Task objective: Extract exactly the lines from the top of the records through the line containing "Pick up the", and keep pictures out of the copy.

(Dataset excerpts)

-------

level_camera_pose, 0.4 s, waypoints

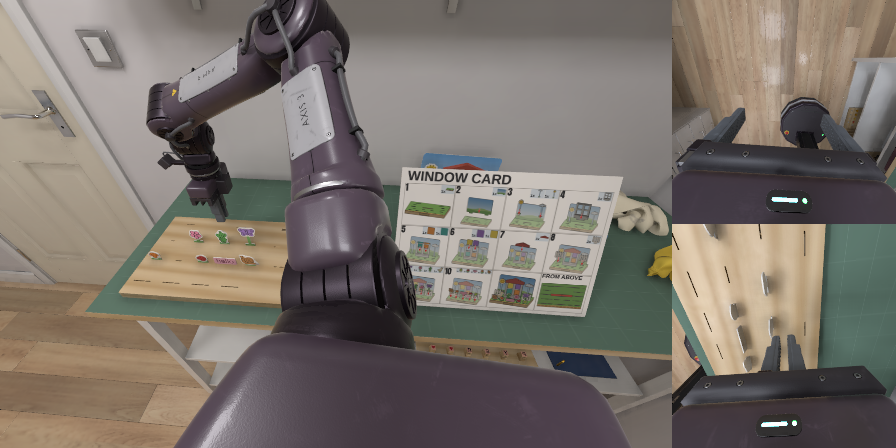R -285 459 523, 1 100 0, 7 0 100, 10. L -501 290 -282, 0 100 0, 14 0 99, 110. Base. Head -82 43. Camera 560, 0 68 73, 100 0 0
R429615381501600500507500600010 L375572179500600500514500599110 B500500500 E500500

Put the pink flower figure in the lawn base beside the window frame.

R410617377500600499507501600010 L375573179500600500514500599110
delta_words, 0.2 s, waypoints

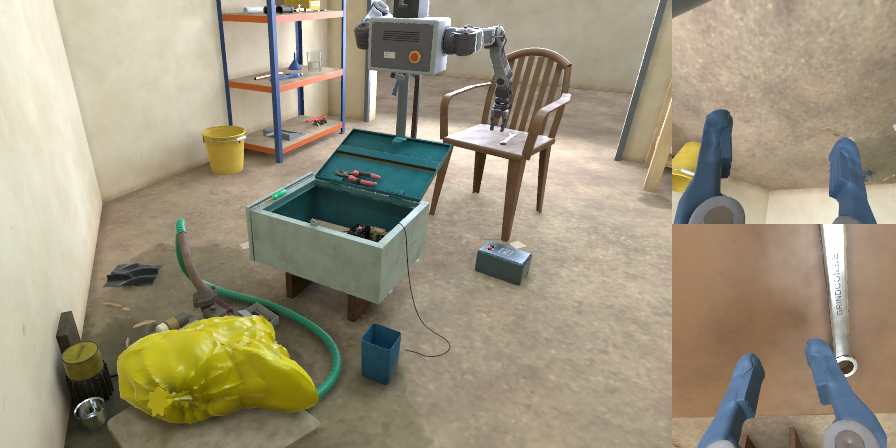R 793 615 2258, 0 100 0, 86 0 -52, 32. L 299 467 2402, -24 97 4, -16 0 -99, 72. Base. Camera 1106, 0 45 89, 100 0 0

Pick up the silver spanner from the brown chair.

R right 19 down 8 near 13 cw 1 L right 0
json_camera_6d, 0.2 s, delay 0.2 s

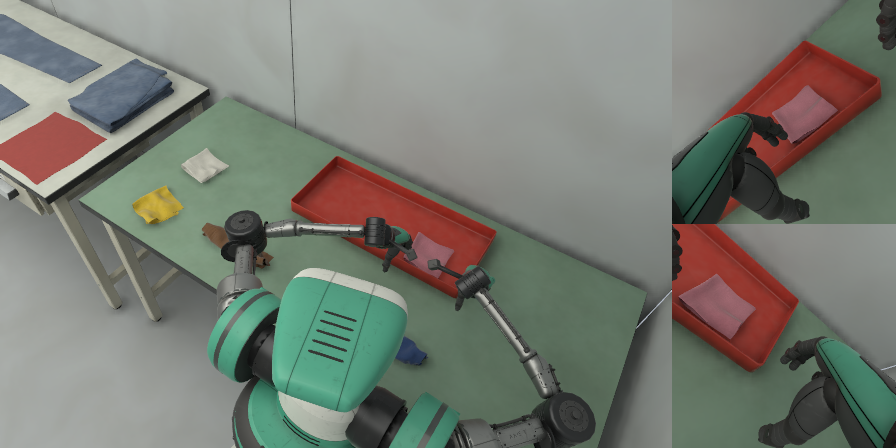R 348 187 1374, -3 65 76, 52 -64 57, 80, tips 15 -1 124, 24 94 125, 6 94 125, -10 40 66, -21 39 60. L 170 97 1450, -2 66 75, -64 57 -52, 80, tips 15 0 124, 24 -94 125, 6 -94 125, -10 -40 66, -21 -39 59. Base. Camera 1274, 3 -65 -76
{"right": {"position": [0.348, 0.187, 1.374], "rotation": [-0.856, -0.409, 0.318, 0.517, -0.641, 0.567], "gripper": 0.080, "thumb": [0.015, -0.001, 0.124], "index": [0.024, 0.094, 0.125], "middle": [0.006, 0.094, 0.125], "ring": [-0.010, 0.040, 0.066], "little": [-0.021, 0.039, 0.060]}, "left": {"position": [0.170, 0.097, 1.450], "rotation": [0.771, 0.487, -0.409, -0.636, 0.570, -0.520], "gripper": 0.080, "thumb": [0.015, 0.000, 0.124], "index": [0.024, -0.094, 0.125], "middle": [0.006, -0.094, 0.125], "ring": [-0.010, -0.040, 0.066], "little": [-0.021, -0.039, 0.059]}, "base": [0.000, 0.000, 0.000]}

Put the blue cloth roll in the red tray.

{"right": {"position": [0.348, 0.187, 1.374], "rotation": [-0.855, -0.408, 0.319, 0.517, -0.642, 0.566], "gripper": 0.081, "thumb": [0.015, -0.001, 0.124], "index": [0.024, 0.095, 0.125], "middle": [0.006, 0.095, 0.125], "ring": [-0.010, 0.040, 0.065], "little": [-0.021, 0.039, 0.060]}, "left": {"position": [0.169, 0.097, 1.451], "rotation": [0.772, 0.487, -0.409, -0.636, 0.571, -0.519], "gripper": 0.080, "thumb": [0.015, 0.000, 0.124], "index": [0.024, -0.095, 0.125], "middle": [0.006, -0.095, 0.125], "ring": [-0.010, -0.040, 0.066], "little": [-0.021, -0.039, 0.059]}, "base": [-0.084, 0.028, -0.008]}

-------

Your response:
level_camera_pose, 0.4 s, waypoints

R -285 459 523, 1 100 0, 7 0 100, 10. L -501 290 -282, 0 100 0, 14 0 99, 110. Base. Head -82 43. Camera 560, 0 68 73, 100 0 0
R429615381501600500507500600010 L375572179500600500514500599110 B500500500 E500500

Put the pink flower figure in the lawn base beside the window frame.

R410617377500600499507501600010 L375573179500600500514500599110
delta_words, 0.2 s, waypoints

R 793 615 2258, 0 100 0, 86 0 -52, 32. L 299 467 2402, -24 97 4, -16 0 -99, 72. Base. Camera 1106, 0 45 89, 100 0 0

Pick up the silver spanner from the brown chair.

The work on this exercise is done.